Такие вот героические речи вел Рыбий Сын, а тем временем и хазары пожаловали. Было их больше сотни. Во тьме плохо видно, но то, что их не десяток и даже не два — это было понятно. И начали мы с ними биться. Знаешь, вот про битву ничего толком рассказать не могу. Помню, бил кого-то посохом куда попало, много бил. Рыбий Сын тоже времени даром не терял, и за короткое время наворотили мы там гору трупов… А потом мне правое плечо процарапали, а его по голове ошарашили. Он, хоть и ошарашенный, драться продолжает, ну и я стараюсь не отставать. Но оба прекрасно понимаем, что долго мы так не продержимся. Тогда Рыбий Сын шипит сквозь зубы кошмарнейшее ругательство на печенежском языке, — я его разобрал, но такие проклятия лишний раз вслух лучше не произносить, мало ли что… — а потом задирает лицо к небу, не забывая при этом отбиваться от наседающих врагов, и орет голосом таким громовым, что мне аж уши заложило: «Саян-оол!!! Саян-оол!!!». Что это, думаю, за заклинание такое? И тут же его об этом спрашиваю. А он, мерзавец, ничего не рассказывает, только пуще дерется. И тут свершается настоящее чудо. Из степи на резвых конях скачет еще один отряд степняков, человек тридцать, но это не хазары, я таких прежде никогда не видывал. Одежка у них нарядная, шапки такие затейливые… И те, новые степняки немедля ввязываются в сечу, причем на нашей стороне. К тому моменту мы десятка три-четыре уже уложили, а они помогли нам быстренько истребить остальных. На сей раз не ушел никто. Ну и, как только все закончилось, смотрю, Рыбий Сын уже обнимается с вождем этих неожиданных помощников. И разговаривают они меж собой на чужом языке, но я его, понятное дело, разумею — спасибо твоему оберегу. Поговорили они о том да о сем, потом решили все же переночевать. Этот степной вождь — оказывается, Саян-оол — это его имя, — послал было своих людей на поиски дров, но Рыбий Сын его остановил. Подходит он ко мне, и просит затеплить костров этак пять-шесть, чтобы на всех хватило. Ну, я хоть и устал изрядно, просьбу его выполнить смог. Тут все степняки на меня с большим уважением смотреть стали, а ихний волхв Калинду, он у них шаманом называется, вообще от меня не отходил. Много мы с ним чего интересного друг другу порассказали…
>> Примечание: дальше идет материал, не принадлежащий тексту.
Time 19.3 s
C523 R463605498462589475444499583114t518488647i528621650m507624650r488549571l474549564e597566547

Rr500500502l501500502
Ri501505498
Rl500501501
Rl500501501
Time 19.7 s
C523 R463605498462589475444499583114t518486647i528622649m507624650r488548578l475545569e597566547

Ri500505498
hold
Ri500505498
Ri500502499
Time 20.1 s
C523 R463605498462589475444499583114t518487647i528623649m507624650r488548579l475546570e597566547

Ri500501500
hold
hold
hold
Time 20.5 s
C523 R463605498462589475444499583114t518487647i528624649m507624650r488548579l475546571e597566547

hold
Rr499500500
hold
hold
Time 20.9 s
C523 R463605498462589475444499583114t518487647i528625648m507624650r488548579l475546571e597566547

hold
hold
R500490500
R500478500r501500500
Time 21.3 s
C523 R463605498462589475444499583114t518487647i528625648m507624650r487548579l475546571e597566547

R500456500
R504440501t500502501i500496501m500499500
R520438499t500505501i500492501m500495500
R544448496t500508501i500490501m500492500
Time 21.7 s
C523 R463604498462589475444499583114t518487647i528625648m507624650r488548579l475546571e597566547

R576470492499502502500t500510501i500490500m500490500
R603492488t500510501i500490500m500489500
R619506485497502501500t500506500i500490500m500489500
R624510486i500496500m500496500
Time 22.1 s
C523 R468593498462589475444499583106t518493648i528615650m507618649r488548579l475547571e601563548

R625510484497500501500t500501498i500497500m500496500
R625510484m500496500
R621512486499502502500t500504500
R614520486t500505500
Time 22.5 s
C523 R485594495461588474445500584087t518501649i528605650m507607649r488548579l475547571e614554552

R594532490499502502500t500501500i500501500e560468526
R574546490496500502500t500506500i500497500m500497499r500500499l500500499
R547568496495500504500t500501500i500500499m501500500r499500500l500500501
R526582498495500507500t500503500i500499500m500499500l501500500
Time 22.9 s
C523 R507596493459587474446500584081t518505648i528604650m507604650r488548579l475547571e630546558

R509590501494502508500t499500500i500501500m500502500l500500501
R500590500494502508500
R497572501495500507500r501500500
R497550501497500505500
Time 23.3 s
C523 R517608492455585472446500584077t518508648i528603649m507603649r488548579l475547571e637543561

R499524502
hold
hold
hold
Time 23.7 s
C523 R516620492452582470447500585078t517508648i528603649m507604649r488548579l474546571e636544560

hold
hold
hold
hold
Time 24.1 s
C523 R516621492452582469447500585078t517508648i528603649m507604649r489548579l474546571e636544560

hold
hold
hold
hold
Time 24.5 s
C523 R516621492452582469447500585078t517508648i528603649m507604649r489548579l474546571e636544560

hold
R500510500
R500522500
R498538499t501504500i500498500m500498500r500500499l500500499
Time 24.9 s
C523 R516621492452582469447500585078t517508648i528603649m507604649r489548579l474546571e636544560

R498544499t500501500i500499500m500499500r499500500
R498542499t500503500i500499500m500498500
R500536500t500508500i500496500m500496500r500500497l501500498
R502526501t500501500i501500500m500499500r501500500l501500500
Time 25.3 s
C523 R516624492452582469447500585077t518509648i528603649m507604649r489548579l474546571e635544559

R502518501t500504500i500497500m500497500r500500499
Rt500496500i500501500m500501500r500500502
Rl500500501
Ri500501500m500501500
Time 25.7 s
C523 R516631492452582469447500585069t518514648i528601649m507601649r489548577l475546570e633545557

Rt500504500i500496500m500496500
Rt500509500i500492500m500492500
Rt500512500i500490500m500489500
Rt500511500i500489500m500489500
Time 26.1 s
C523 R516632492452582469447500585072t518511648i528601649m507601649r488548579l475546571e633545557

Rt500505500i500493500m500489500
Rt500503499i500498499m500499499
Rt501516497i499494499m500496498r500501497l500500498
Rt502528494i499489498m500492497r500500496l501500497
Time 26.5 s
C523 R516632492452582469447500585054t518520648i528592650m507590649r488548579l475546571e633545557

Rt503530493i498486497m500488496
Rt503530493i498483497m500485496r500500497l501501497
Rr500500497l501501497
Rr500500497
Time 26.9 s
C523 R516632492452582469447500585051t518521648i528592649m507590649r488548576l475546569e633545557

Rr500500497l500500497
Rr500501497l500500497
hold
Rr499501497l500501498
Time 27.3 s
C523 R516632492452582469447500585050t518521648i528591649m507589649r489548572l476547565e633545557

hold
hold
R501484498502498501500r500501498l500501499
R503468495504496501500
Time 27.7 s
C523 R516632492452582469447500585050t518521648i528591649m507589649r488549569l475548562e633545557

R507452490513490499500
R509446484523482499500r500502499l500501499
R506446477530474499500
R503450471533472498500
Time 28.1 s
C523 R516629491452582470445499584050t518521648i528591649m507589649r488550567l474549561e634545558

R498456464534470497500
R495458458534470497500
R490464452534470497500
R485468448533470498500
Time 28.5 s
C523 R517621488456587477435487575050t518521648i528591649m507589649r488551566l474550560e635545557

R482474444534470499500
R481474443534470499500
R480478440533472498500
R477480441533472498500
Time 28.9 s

А тем временем, поняв, что все самое страшное позади, из оврага вылезли наши красавицы. Увидев такое количество мужчин, они поначалу смутились, а потом, смотрю, защебетали-зачирикали, кто прихорашиваться побежал… До утра я не досидел. Слишком уж устал. Так и заснул прямо у костра. Утром просыпаюсь, а наши спасители уже домой собираются. Подходят к нам с Рыбьим Сыном Саян-оол и Калинду, и говорят, что в минувшую зиму пронеслось у них страшное моровое поветрие. Мужчины почти все выдержали, а женщин всего пять осталось. Для того, чтобы племя выжило, этого все же маловато… Ну, я намек сразу понял.
— Человек ты хороший, Саян-оол, — говорить стараюсь на его языке. Он хоть и заковыристый, но ничего, с помощью твоего «клюва» одолеть вполне можно. — и я с радостью доверю тебе этих женщин. Но они сами должны захотеть пойти с тобой.
— Конечно, конечно! — замахал он руками, — неволить никого не буду!
Ты не поверишь, но все согласились уйти в далекие степи и до конца дней своих вести хозяйство этих малорослых храбрецов. Я думаю, что они до такой степени устали бродить по бескрайним степям, питаться боги знают чем, и жить в полной неопределенности, не зная, что принесет им завтрашний день, что несчастные девушки просто воспользовались первой же возможностью обрести хоть какую-то спокойную жизнь без неожиданностей и с четким распорядком. Ну и, понятно, по мужскому вниманию да ласке истосковались… С нами осталась одна Фатима. Рыбий Сын поначалу гонял ее от себя, потом совершенно серьезно объявил мне, что совесть совестью, долг долгом, а, какими бы проклятиями он сам себя в отчаянии не обложил, без бабы все же туго… Говорил он это, понятно, в основном себе самому, но при этом как бы взял меня в сообщники при заключении договора со своей совестью… С того дня все у них с Фатимой пошло на лад, друг от друга не отходят, воркуют, что твои голубки… Вот только от этой занавески он ее никак не может отучить. Ну, да жизнь большая, все у них впереди.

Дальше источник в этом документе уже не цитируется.